Applies to 7.x-1.x-dev and 8.x-1.x-dev.

salvis’s picture

Priority: Normal » Minor
Status: Needs review » Active

Catching DBTNG Exception sounds good, but what would you do then ? Generate another user name, and so on until you get a good one ?

Yes, catch the exception inside the loop and just continue looping without incrementing the count. Catch the specific type of the exception (hopefully a DuplicateKeyException or something like that), so that we don't go into an endless loop for some other unrecoverable error.

And hope that our string generator doesn't run out of distinct strings... Otherwise we'll have to fix that, too — no matter how we treat the collisions.

salvis’s picture

Priority: Minor » Normal
Status: Active » Needs review

Sorry, crosspost...

salvis’s picture

I've looked at the current code. It's unnecessarily complex. There's no point in pre-creating the $names array.

Replace

  if ($num > 0) {
    $names = array();
    while (count($names) < $num) {
      $name = devel_generate_word(mt_rand(6, 12));
      $names[$name] = '';
    }

    if (empty($roles)) {
      $roles = array(DRUPAL_AUTHENTICATED_RID);
    }
    foreach ($names as $name => $value) {

with

  if (empty($roles)) {
    $roles = array(DRUPAL_AUTHENTICATED_RID);
  }

  $count = 0;
  while ($count < $num) {
    $name = devel_generate_word(mt_rand(6, 12));
    // ...
    $count++;

Then you can just

      catch ( ... ) {
        if ( ... ) {
          continue;
        }
        throw;
      }

Also, move the module_load_include() out of the loop.

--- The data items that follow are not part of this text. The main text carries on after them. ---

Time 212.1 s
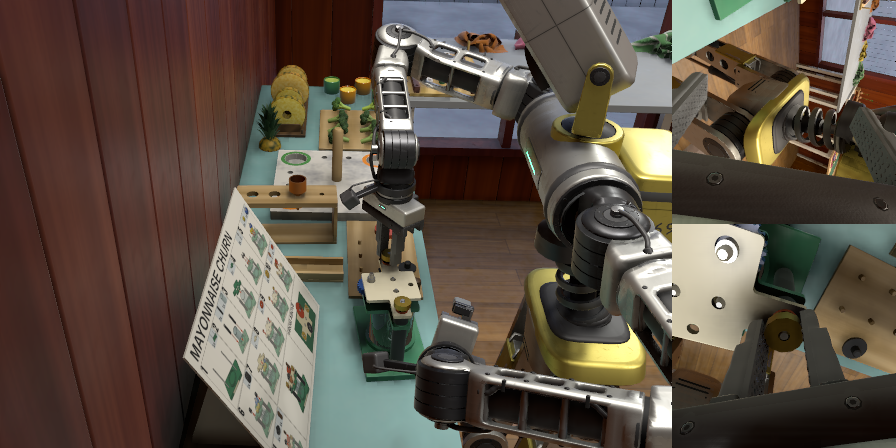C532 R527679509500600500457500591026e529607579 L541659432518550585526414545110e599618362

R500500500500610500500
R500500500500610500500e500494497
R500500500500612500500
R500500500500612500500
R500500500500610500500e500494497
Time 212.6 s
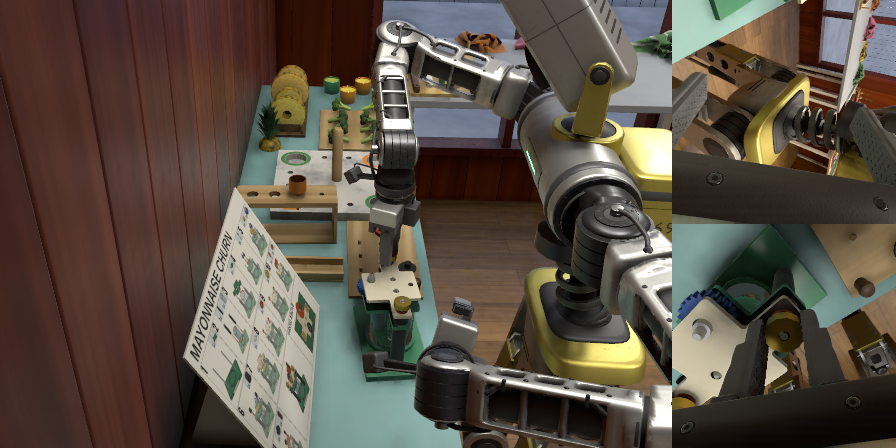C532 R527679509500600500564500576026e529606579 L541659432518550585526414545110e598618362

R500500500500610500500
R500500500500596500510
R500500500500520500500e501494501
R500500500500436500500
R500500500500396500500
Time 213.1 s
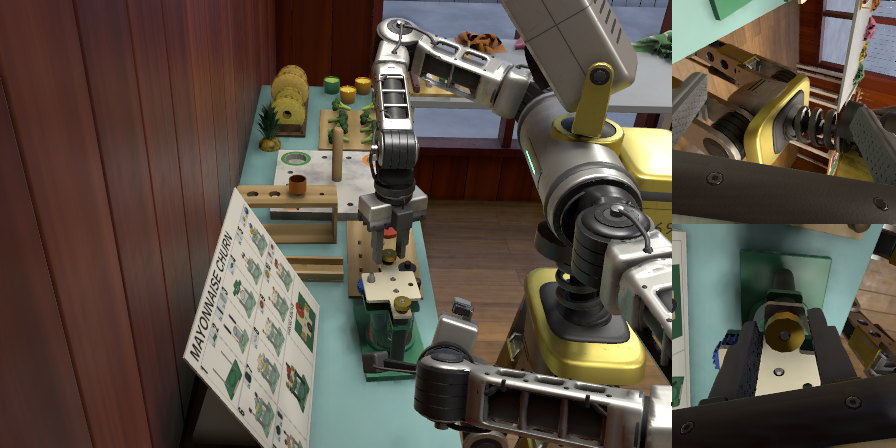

Please check what happens if we keep getting the same error over and over again. We may or may not need to check for that case.

David Stosik’s picture

I was just fixing the error, aiming to as few code lines as possible. :)
I once read that a provided patch should not "fix" other things than the problem it's dealing with. ("Keeping things organized" in the general patch guidelines, in http://drupal.org/node/707484).

Anyway, I guess attached patch is better.

Regards,

David

salvis’s picture

Status: Needs review » Needs work

I generally agree. But if the structure is bad to begin with and forces you to add more quirky code and further obfuscate the meaning of the whole thing, then we have to give priority to the quality of the code over minimizing the patch.

If you like to take the extra step, I'll gladly accept two separate patches, one to refactor the code and a second one with the actual fix.

Some minor comments:

+++ b/devel_generate/devel_generate.inc
@@ -49,18 +48,30 @@ function devel_create_users($num, $kill, $age = 0, $roles = array()) {
+        $count++;

Please move this to the end of the while block so that the control flow is easier to grasp.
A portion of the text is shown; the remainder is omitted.